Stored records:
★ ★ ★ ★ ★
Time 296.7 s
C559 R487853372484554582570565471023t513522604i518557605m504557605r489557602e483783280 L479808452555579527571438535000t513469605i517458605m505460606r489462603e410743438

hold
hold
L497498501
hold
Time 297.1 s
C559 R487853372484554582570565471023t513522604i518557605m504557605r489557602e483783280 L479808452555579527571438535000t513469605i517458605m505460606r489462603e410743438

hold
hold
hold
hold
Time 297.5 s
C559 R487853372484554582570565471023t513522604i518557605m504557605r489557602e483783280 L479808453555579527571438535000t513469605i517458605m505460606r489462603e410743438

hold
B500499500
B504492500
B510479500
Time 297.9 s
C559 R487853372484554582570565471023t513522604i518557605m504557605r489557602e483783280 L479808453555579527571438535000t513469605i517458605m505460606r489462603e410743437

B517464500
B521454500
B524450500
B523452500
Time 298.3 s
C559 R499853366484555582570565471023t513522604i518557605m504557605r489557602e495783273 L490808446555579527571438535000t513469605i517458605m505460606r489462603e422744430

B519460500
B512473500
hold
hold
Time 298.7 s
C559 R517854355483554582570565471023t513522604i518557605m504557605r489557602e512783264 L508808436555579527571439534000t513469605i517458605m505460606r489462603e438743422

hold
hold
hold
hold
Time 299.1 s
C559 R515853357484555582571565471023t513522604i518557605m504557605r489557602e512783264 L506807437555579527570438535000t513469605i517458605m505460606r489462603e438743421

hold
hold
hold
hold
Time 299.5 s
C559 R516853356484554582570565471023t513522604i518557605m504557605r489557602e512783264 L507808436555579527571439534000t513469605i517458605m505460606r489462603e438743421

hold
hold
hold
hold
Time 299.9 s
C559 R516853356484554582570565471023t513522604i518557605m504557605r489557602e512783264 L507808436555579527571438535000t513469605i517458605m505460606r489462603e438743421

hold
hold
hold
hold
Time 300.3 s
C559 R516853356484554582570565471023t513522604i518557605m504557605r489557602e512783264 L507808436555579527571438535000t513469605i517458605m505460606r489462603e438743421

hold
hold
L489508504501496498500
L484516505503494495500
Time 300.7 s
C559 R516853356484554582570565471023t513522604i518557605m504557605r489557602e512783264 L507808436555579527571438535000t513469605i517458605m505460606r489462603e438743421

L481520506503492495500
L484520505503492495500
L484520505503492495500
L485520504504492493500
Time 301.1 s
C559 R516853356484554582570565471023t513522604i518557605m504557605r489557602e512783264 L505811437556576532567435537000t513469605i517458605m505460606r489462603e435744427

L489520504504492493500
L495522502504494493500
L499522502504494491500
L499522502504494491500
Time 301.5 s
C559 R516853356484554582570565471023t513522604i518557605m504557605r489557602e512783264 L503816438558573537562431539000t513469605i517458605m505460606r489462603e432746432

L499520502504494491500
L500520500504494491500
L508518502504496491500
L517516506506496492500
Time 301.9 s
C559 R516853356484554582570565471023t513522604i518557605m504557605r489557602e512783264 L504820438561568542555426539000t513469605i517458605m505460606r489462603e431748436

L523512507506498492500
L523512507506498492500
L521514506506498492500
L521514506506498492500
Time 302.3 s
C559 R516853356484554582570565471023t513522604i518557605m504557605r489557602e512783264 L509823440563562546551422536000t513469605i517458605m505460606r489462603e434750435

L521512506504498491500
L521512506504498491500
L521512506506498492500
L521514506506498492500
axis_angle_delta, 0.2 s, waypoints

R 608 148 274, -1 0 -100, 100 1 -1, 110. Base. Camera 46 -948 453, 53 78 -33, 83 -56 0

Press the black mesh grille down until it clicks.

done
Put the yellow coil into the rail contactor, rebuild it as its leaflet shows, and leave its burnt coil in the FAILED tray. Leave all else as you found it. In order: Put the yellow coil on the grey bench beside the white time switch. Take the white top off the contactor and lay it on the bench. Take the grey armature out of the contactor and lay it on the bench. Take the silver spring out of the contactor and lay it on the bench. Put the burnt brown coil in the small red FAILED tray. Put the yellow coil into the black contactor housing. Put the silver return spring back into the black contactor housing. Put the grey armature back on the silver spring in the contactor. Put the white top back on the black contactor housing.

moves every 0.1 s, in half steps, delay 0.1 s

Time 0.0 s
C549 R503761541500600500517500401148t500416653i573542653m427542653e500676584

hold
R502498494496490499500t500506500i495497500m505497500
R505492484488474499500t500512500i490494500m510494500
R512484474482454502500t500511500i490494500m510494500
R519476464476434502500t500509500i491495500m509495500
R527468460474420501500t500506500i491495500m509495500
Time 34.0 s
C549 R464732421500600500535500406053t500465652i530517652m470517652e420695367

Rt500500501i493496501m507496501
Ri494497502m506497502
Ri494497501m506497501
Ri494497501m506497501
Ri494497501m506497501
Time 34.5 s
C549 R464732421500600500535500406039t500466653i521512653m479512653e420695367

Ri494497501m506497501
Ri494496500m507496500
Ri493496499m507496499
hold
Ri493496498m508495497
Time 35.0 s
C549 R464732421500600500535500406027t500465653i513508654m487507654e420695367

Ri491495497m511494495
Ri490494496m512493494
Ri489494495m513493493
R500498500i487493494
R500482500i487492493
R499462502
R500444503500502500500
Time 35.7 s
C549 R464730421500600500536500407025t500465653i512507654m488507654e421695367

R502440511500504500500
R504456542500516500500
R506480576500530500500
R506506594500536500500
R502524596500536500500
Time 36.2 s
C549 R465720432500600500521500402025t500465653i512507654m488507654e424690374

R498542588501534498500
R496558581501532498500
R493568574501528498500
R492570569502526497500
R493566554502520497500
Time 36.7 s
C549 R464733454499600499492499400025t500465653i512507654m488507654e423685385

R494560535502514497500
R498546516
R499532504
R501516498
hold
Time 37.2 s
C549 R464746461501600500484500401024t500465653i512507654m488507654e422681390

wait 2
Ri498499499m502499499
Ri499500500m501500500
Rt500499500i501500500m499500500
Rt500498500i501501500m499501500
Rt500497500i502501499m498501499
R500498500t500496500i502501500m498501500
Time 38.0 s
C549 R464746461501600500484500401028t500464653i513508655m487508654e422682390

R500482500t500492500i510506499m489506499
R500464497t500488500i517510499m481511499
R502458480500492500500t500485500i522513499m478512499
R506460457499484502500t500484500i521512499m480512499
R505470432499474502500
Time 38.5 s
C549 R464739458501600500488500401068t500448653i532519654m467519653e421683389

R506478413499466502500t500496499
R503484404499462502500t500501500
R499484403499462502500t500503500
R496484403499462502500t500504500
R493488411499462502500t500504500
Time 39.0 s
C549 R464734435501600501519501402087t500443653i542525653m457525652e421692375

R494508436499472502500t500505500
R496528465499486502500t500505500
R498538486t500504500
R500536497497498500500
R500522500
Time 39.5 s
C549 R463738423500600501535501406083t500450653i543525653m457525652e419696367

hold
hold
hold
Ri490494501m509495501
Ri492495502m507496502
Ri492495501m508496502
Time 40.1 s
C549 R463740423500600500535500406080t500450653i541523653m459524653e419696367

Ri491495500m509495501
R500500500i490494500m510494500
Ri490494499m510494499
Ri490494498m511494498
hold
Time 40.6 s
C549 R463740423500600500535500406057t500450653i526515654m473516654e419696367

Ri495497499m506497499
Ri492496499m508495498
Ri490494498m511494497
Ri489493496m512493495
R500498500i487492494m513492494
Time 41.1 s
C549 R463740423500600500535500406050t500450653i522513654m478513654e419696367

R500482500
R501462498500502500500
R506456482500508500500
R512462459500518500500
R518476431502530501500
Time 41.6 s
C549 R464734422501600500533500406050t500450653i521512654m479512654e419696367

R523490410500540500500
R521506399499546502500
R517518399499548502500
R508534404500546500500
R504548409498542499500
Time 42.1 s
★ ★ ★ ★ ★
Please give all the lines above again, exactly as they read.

Time 296.7 s
C559 R487853372484554582570565471023t513522604i518557605m504557605r489557602e483783280 L479808452555579527571438535000t513469605i517458605m505460606r489462603e410743438

hold
hold
L497498501
hold
Time 297.1 s
C559 R487853372484554582570565471023t513522604i518557605m504557605r489557602e483783280 L479808452555579527571438535000t513469605i517458605m505460606r489462603e410743438

hold
hold
hold
hold
Time 297.5 s
C559 R487853372484554582570565471023t513522604i518557605m504557605r489557602e483783280 L479808453555579527571438535000t513469605i517458605m505460606r489462603e410743438

hold
B500499500
B504492500
B510479500
Time 297.9 s
C559 R487853372484554582570565471023t513522604i518557605m504557605r489557602e483783280 L479808453555579527571438535000t513469605i517458605m505460606r489462603e410743437

B517464500
B521454500
B524450500
B523452500
Time 298.3 s
C559 R499853366484555582570565471023t513522604i518557605m504557605r489557602e495783273 L490808446555579527571438535000t513469605i517458605m505460606r489462603e422744430

B519460500
B512473500
hold
hold
Time 298.7 s
C559 R517854355483554582570565471023t513522604i518557605m504557605r489557602e512783264 L508808436555579527571439534000t513469605i517458605m505460606r489462603e438743422

hold
hold
hold
hold
Time 299.1 s
C559 R515853357484555582571565471023t513522604i518557605m504557605r489557602e512783264 L506807437555579527570438535000t513469605i517458605m505460606r489462603e438743421

hold
hold
hold
hold
Time 299.5 s
C559 R516853356484554582570565471023t513522604i518557605m504557605r489557602e512783264 L507808436555579527571439534000t513469605i517458605m505460606r489462603e438743421

hold
hold
hold
hold
Time 299.9 s
C559 R516853356484554582570565471023t513522604i518557605m504557605r489557602e512783264 L507808436555579527571438535000t513469605i517458605m505460606r489462603e438743421

hold
hold
hold
hold
Time 300.3 s
C559 R516853356484554582570565471023t513522604i518557605m504557605r489557602e512783264 L507808436555579527571438535000t513469605i517458605m505460606r489462603e438743421

hold
hold
L489508504501496498500
L484516505503494495500
Time 300.7 s
C559 R516853356484554582570565471023t513522604i518557605m504557605r489557602e512783264 L507808436555579527571438535000t513469605i517458605m505460606r489462603e438743421

L481520506503492495500
L484520505503492495500
L484520505503492495500
L485520504504492493500
Time 301.1 s
C559 R516853356484554582570565471023t513522604i518557605m504557605r489557602e512783264 L505811437556576532567435537000t513469605i517458605m505460606r489462603e435744427

L489520504504492493500
L495522502504494493500
L499522502504494491500
L499522502504494491500
Time 301.5 s
C559 R516853356484554582570565471023t513522604i518557605m504557605r489557602e512783264 L503816438558573537562431539000t513469605i517458605m505460606r489462603e432746432

L499520502504494491500
L500520500504494491500
L508518502504496491500
L517516506506496492500
Time 301.9 s
C559 R516853356484554582570565471023t513522604i518557605m504557605r489557602e512783264 L504820438561568542555426539000t513469605i517458605m505460606r489462603e431748436

L523512507506498492500
L523512507506498492500
L521514506506498492500
L521514506506498492500
Time 302.3 s
C559 R516853356484554582570565471023t513522604i518557605m504557605r489557602e512783264 L509823440563562546551422536000t513469605i517458605m505460606r489462603e434750435

L521512506504498491500
L521512506504498491500
L521512506506498492500
L521514506506498492500
axis_angle_delta, 0.2 s, waypoints

R 608 148 274, -1 0 -100, 100 1 -1, 110. Base. Camera 46 -948 453, 53 78 -33, 83 -56 0

Press the black mesh grille down until it clicks.

done
Put the yellow coil into the rail contactor, rebuild it as its leaflet shows, and leave its burnt coil in the FAILED tray. Leave all else as you found it. In order: Put the yellow coil on the grey bench beside the white time switch. Take the white top off the contactor and lay it on the bench. Take the grey armature out of the contactor and lay it on the bench. Take the silver spring out of the contactor and lay it on the bench. Put the burnt brown coil in the small red FAILED tray. Put the yellow coil into the black contactor housing. Put the silver return spring back into the black contactor housing. Put the grey armature back on the silver spring in the contactor. Put the white top back on the black contactor housing.

moves every 0.1 s, in half steps, delay 0.1 s

Time 0.0 s
C549 R503761541500600500517500401148t500416653i573542653m427542653e500676584

hold
R502498494496490499500t500506500i495497500m505497500
R505492484488474499500t500512500i490494500m510494500
R512484474482454502500t500511500i490494500m510494500
R519476464476434502500t500509500i491495500m509495500
R527468460474420501500t500506500i491495500m509495500
Time 34.0 s
C549 R464732421500600500535500406053t500465652i530517652m470517652e420695367

Rt500500501i493496501m507496501
Ri494497502m506497502
Ri494497501m506497501
Ri494497501m506497501
Ri494497501m506497501
Time 34.5 s
C549 R464732421500600500535500406039t500466653i521512653m479512653e420695367

Ri494497501m506497501
Ri494496500m507496500
Ri493496499m507496499
hold
Ri493496498m508495497
Time 35.0 s
C549 R464732421500600500535500406027t500465653i513508654m487507654e420695367

Ri491495497m511494495
Ri490494496m512493494
Ri489494495m513493493
R500498500i487493494
R500482500i487492493
R499462502
R500444503500502500500
Time 35.7 s
C549 R464730421500600500536500407025t500465653i512507654m488507654e421695367

R502440511500504500500
R504456542500516500500
R506480576500530500500
R506506594500536500500
R502524596500536500500
Time 36.2 s
C549 R465720432500600500521500402025t500465653i512507654m488507654e424690374

R498542588501534498500
R496558581501532498500
R493568574501528498500
R492570569502526497500
R493566554502520497500
Time 36.7 s
C549 R464733454499600499492499400025t500465653i512507654m488507654e423685385

R494560535502514497500
R498546516
R499532504
R501516498
hold
Time 37.2 s
C549 R464746461501600500484500401024t500465653i512507654m488507654e422681390

wait 2
Ri498499499m502499499
Ri499500500m501500500
Rt500499500i501500500m499500500
Rt500498500i501501500m499501500
Rt500497500i502501499m498501499
R500498500t500496500i502501500m498501500
Time 38.0 s
C549 R464746461501600500484500401028t500464653i513508655m487508654e422682390

R500482500t500492500i510506499m489506499
R500464497t500488500i517510499m481511499
R502458480500492500500t500485500i522513499m478512499
R506460457499484502500t500484500i521512499m480512499
R505470432499474502500
Time 38.5 s
C549 R464739458501600500488500401068t500448653i532519654m467519653e421683389

R506478413499466502500t500496499
R503484404499462502500t500501500
R499484403499462502500t500503500
R496484403499462502500t500504500
R493488411499462502500t500504500
Time 39.0 s
C549 R464734435501600501519501402087t500443653i542525653m457525652e421692375

R494508436499472502500t500505500
R496528465499486502500t500505500
R498538486t500504500
R500536497497498500500
R500522500
Time 39.5 s
C549 R463738423500600501535501406083t500450653i543525653m457525652e419696367

hold
hold
hold
Ri490494501m509495501
Ri492495502m507496502
Ri492495501m508496502
Time 40.1 s
C549 R463740423500600500535500406080t500450653i541523653m459524653e419696367

Ri491495500m509495501
R500500500i490494500m510494500
Ri490494499m510494499
Ri490494498m511494498
hold
Time 40.6 s
C549 R463740423500600500535500406057t500450653i526515654m473516654e419696367

Ri495497499m506497499
Ri492496499m508495498
Ri490494498m511494497
Ri489493496m512493495
R500498500i487492494m513492494
Time 41.1 s
C549 R463740423500600500535500406050t500450653i522513654m478513654e419696367

R500482500
R501462498500502500500
R506456482500508500500
R512462459500518500500
R518476431502530501500
Time 41.6 s
C549 R464734422501600500533500406050t500450653i521512654m479512654e419696367

R523490410500540500500
R521506399499546502500
R517518399499548502500
R508534404500546500500
R504548409498542499500
Time 42.1 s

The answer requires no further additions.